CodeIP: A Grammar-Guided Multi-Bit Watermark for Large Language Models of Code
Batu Guan, Yao Wan, Zhangqian Bi, Zheng Wang, Hongyu Zhang, Pan Zhou, Lichao Sun
TL;DR
CodeIP presents a grammar-guided, multi-bit soft watermarking framework for LLM-generated code that embeds provenance information without sacrificing code utility. By combining a watermark logit with a lexical token type predictor and grammar constraints, CodeIP steers token generation to encode a watermark and enables robust extraction by re-simulating insertion with candidate messages. Empirical results across three LLMs and five programming languages show high watermark extraction rates (average around 0.95) and notably smaller CodeBLEU degradation compared to baselines, with the type predictor significantly helping preserve semantics. The approach offers practical IP protection for code-generation models and demonstrates resilience to partial-crop attacks, highlighting its potential for secure deployment of LLM-powered development tools.
Abstract
Large Language Models (LLMs) have achieved remarkable progress in code generation. It now becomes crucial to identify whether the code is AI-generated and to determine the specific model used, particularly for purposes such as protecting Intellectual Property (IP) in industry and preventing cheating in programming exercises. To this end, several attempts have been made to insert watermarks into machine-generated code. However, existing approaches are limited to inserting only a single bit of information.

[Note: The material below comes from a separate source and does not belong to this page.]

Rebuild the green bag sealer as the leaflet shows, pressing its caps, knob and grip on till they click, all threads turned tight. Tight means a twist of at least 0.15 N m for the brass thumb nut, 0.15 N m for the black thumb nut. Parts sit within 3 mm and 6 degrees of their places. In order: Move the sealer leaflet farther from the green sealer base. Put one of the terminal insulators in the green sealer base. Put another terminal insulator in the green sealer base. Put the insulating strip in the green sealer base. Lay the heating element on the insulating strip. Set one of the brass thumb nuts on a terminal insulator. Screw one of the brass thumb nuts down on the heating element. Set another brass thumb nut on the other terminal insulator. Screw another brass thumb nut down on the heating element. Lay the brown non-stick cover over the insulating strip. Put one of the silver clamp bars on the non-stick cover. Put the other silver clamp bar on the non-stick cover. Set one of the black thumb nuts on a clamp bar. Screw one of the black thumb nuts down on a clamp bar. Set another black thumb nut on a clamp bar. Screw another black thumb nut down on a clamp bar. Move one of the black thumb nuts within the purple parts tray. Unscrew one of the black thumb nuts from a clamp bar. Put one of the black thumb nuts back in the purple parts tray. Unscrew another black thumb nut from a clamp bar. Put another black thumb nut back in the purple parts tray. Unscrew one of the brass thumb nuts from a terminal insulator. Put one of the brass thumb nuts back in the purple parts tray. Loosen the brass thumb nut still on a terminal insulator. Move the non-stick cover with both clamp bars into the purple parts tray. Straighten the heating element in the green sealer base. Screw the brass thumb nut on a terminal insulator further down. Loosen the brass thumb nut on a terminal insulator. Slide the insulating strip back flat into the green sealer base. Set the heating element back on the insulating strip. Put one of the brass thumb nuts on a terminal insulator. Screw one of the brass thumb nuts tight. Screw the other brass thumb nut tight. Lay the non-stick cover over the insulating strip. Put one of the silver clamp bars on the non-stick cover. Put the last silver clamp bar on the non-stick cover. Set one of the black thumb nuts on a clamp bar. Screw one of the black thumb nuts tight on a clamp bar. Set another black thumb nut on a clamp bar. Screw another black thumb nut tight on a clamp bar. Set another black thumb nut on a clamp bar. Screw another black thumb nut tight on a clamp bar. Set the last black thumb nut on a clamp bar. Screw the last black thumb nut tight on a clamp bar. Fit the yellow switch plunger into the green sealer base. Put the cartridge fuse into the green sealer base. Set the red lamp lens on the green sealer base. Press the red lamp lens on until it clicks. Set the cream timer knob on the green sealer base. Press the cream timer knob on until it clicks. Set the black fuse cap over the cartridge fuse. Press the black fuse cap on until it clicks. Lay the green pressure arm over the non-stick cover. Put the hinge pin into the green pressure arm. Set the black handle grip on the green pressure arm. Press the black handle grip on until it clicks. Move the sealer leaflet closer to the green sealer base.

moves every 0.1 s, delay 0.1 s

In this paper, we introduce CodeIP, a novel multi-bit watermarking technique that inserts additional information to preserve crucial provenance details, such as the vendor ID of an LLM, thereby safeguarding the IPs of LLMs in code generation. Furthermore, to ensure the syntactical correctness of the generated code, we propose constraining the sampling process for predicting the next token by training a type predictor. Experiments conducted on a real-world dataset across five programming languages demonstrate the effectiveness of CodeIP in watermarking LLMs for code generation while maintaining the syntactical correctness of code.